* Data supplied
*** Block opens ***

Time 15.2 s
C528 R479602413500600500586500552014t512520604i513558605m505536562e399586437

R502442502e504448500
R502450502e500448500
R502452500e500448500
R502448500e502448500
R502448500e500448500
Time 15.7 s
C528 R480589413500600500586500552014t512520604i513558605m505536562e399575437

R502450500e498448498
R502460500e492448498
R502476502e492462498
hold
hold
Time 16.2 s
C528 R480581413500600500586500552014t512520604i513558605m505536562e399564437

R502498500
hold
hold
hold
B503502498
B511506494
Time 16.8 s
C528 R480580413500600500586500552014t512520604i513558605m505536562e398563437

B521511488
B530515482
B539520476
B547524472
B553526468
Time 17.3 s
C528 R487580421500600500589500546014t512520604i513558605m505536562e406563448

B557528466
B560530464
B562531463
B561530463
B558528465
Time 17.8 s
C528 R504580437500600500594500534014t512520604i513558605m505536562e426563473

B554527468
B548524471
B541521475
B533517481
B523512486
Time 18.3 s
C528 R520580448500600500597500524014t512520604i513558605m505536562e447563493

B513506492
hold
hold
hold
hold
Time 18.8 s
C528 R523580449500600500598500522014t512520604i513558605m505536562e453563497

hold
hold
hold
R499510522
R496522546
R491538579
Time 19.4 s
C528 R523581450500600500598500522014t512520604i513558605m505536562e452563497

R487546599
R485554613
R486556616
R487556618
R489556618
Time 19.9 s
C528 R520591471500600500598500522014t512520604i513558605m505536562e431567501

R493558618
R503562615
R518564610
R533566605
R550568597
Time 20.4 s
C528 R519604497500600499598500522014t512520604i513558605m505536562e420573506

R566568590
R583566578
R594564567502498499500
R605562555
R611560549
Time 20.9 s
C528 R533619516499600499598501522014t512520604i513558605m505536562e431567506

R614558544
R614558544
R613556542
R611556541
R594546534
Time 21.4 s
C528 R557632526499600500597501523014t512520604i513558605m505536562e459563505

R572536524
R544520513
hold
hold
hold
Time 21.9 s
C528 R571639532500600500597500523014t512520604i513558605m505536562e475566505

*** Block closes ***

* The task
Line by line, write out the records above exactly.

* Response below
Time 15.2 s
C528 R479602413500600500586500552014t512520604i513558605m505536562e399586437

R502442502e504448500
R502450502e500448500
R502452500e500448500
R502448500e502448500
R502448500e500448500
Time 15.7 s
C528 R480589413500600500586500552014t512520604i513558605m505536562e399575437

R502450500e498448498
R502460500e492448498
R502476502e492462498
hold
hold
Time 16.2 s
C528 R480581413500600500586500552014t512520604i513558605m505536562e399564437

R502498500
hold
hold
hold
B503502498
B511506494
Time 16.8 s
C528 R480580413500600500586500552014t512520604i513558605m505536562e398563437

B521511488
B530515482
B539520476
B547524472
B553526468
Time 17.3 s
C528 R487580421500600500589500546014t512520604i513558605m505536562e406563448

B557528466
B560530464
B562531463
B561530463
B558528465
Time 17.8 s
C528 R504580437500600500594500534014t512520604i513558605m505536562e426563473

B554527468
B548524471
B541521475
B533517481
B523512486
Time 18.3 s
C528 R520580448500600500597500524014t512520604i513558605m505536562e447563493

B513506492
hold
hold
hold
hold
Time 18.8 s
C528 R523580449500600500598500522014t512520604i513558605m505536562e453563497

hold
hold
hold
R499510522
R496522546
R491538579
Time 19.4 s
C528 R523581450500600500598500522014t512520604i513558605m505536562e452563497

R487546599
R485554613
R486556616
R487556618
R489556618
Time 19.9 s
C528 R520591471500600500598500522014t512520604i513558605m505536562e431567501

R493558618
R503562615
R518564610
R533566605
R550568597
Time 20.4 s
C528 R519604497500600499598500522014t512520604i513558605m505536562e420573506

R566568590
R583566578
R594564567502498499500
R605562555
R611560549
Time 20.9 s
C528 R533619516499600499598501522014t512520604i513558605m505536562e431567506

R614558544
R614558544
R613556542
R611556541
R594546534
Time 21.4 s
C528 R557632526499600500597501523014t512520604i513558605m505536562e459563505

R572536524
R544520513
hold
hold
hold
Time 21.9 s
C528 R571639532500600500597500523014t512520604i513558605m505536562e475566505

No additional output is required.